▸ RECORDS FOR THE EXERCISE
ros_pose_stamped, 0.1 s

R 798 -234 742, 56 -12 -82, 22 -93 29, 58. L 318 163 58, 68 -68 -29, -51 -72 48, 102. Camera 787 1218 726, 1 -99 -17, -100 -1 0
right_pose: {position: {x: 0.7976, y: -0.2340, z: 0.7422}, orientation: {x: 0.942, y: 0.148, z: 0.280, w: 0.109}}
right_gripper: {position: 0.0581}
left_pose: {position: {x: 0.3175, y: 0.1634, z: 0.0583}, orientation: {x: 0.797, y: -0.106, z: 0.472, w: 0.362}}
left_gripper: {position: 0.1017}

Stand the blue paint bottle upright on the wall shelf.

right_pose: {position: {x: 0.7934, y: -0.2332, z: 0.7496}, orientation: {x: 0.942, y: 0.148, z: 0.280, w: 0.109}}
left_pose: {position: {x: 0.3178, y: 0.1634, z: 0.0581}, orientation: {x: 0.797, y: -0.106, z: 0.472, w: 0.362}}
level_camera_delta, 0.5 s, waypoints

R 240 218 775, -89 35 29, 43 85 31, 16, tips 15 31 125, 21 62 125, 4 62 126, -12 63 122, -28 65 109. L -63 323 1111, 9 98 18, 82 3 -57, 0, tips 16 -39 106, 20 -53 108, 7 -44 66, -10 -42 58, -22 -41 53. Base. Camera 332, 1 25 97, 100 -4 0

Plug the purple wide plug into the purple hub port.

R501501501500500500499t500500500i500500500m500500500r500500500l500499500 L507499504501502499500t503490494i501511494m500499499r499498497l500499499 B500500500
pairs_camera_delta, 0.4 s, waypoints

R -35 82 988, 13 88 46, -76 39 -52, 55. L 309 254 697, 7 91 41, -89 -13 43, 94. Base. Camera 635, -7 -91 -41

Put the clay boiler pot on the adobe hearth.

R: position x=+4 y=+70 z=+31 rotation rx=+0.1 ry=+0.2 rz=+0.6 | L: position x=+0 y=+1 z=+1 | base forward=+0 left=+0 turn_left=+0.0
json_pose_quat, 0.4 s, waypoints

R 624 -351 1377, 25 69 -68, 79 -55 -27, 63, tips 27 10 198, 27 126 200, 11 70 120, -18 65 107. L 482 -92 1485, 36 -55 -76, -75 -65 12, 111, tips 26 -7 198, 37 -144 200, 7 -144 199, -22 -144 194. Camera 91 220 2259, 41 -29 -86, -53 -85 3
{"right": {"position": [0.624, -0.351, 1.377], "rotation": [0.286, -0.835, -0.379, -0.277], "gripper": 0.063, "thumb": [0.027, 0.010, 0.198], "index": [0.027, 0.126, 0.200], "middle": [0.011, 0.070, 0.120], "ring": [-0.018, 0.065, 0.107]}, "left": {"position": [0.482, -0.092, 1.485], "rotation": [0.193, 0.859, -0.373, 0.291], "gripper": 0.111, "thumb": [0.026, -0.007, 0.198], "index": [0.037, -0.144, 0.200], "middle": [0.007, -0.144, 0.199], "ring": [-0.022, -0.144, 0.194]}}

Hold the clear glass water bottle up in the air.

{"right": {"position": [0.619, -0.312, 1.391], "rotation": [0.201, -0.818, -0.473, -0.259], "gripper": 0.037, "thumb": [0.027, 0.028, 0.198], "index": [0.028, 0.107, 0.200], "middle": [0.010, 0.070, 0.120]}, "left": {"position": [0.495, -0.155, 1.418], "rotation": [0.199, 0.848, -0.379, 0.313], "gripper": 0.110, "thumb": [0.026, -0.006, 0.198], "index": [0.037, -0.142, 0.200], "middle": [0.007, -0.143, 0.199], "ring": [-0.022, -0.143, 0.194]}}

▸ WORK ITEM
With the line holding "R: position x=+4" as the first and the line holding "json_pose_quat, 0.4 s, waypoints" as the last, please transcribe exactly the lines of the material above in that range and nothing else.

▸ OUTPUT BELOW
R: position x=+4 y=+70 z=+31 rotation rx=+0.1 ry=+0.2 rz=+0.6 | L: position x=+0 y=+1 z=+1 | base forward=+0 left=+0 turn_left=+0.0
json_pose_quat, 0.4 s, waypoints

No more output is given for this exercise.